After the transition, reduced retention in care has a disproportionate impact on the health of adolescents and young adults [2]. A study from Canada found that health outcomes for adolescents transitioning to adult care dropped to 75% [21]. A study from the United States reported that after transition to adult care, retention rates decreased from 89% in the first year to 56% after 2 years, impacting adolescent health outcomes such as low viral load suppression and CD4 count [4]. Zanoniet al. further supported this, showing that a significant proportion of adolescents and young adults diagnosed with HIV are not adequately retained in care, resulting in poor health outcomes [22].

Moreover, the existing literature often lacks consistency in the definition and the measurement of healthcare retention, leading to variability in reported retention rates and hindering meaningful comparisons across studies [19, 20, 23]. Retention is defined in different ways, often based on maintaining regular visits within the first 1–3 years, attending a minimum number of visits per year, or staying in care without gaps [22, 24]. This inconsistency poses a challenge in accurately assessing the extent of the retention gap and identifying effective strategies to improve healthcare continuity post-transition.

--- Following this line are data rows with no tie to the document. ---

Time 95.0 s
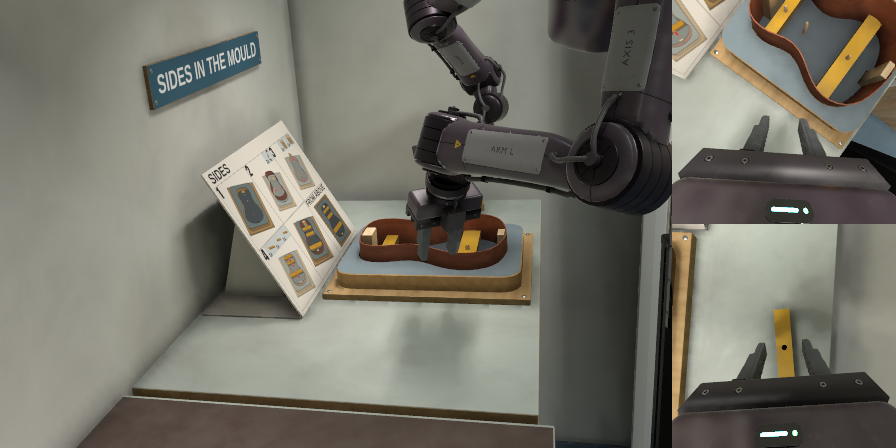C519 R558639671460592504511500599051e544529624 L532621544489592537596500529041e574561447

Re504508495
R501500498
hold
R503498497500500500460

This review and meta-analysis will contribute to the existing literature by providing a comprehensive synthesis of empirical evidence on healthcare retention among adolescents and young adults transitioning to adult HIV care. By synthesizing data from various studies, this review seeks to identify retention rates and elucidate disparities across regions. The findings will inform clinical practice, policy development, and future research endeavors aimed at improving healthcare delivery and outcomes for this vulnerable population.

Methods

Protocol and Registration

This systematic review and meta-analysis adheres to the reporting guidelines of the Preferred Reporting Items for Systematic Reviews and Meta-Analyses (PRISMA) [25]. The protocol of the systematic review and meta-analysis was registered in the International Prospective Register of Systematic Reviews (PROSPERO) database with (https://www.crd.york.ac.uk/prospero/display_record.php? ID = CRD42024533269).

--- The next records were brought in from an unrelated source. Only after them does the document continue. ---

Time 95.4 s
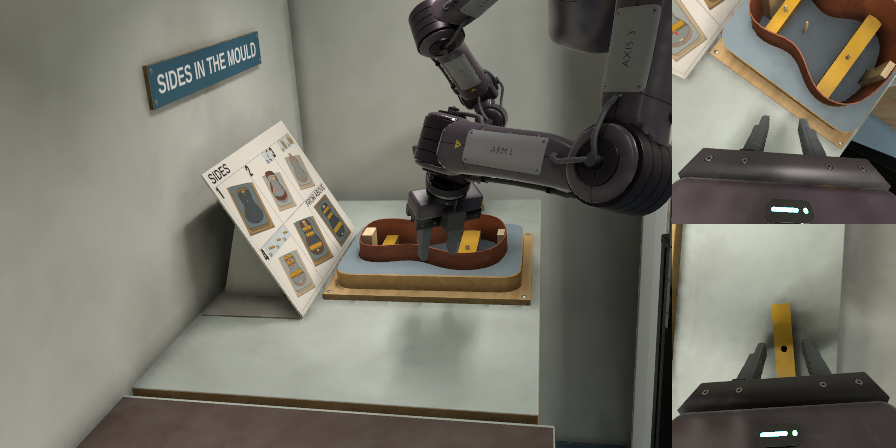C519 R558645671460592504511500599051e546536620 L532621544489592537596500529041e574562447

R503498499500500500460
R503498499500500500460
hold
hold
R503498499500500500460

Data Sources and Search Strategies

A comprehensive search was conducted in five selected databases, namely PubMed, EMBASE, Scopus, Web of Science, and Cochrane Central Library. In addition, a systematic search was conducted in Google, Google Scholar, and institutional repositories to access gray literature. A combination of keywords and controlled vocabularies such as Medical Subject Headings (MeSH) in PubMed and Emtree in Embase was used in the searching process. The terms (Retention, retain*, “Retention in Care,” Adolescent*, Young adult*, Youth*, “Living with HIV,” “HIV positive,” “HIV infected,” Transition, Transfer, Link, Movement, “Transition to Adult Care,” “Patient Transfer”) with Boolean operators (OR, AND, and NOT), field codes, wildcards, brackets, and quotation marks were used to search in each database (Supplementary Table S1).

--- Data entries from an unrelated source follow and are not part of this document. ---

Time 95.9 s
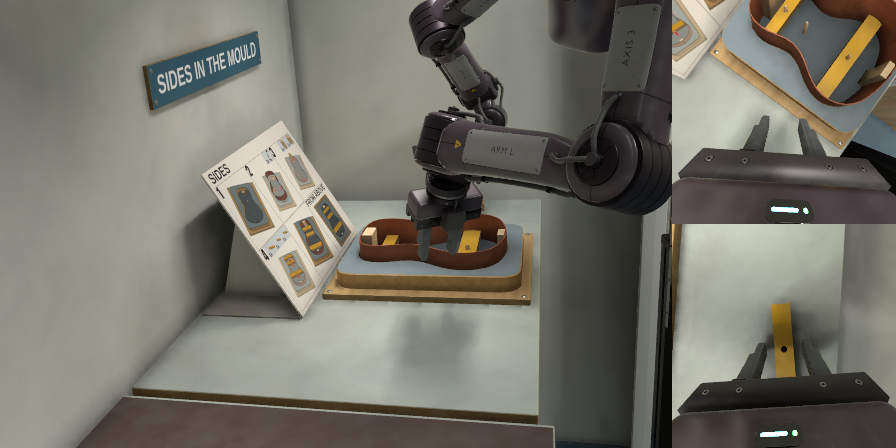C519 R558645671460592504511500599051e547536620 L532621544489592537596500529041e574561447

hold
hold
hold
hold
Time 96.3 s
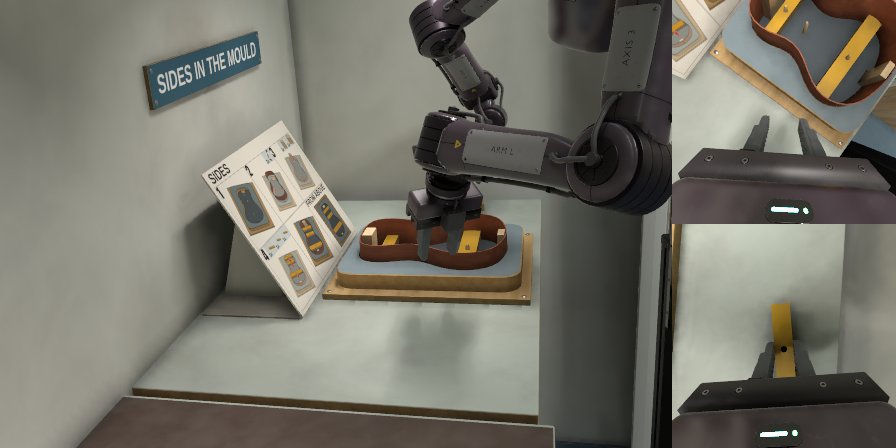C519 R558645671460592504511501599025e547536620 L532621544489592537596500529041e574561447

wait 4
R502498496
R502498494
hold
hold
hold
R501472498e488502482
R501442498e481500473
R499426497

Inclusion and Exclusion Criteria

This systematic review and meta-analysis included studies that met specific inclusion criteria. The study population consisted of adolescents and young adults aged 10–25 years living with HIV who had transitioned from pediatric to adult HIV care. Additionally, only studies with cross-sectional and cohort study designs were considered. Finally, only cohort studies that fulfilled the eligibility criteria were included. The review focused on studies conducted after January 2015 and required that all included studies be published in the English language.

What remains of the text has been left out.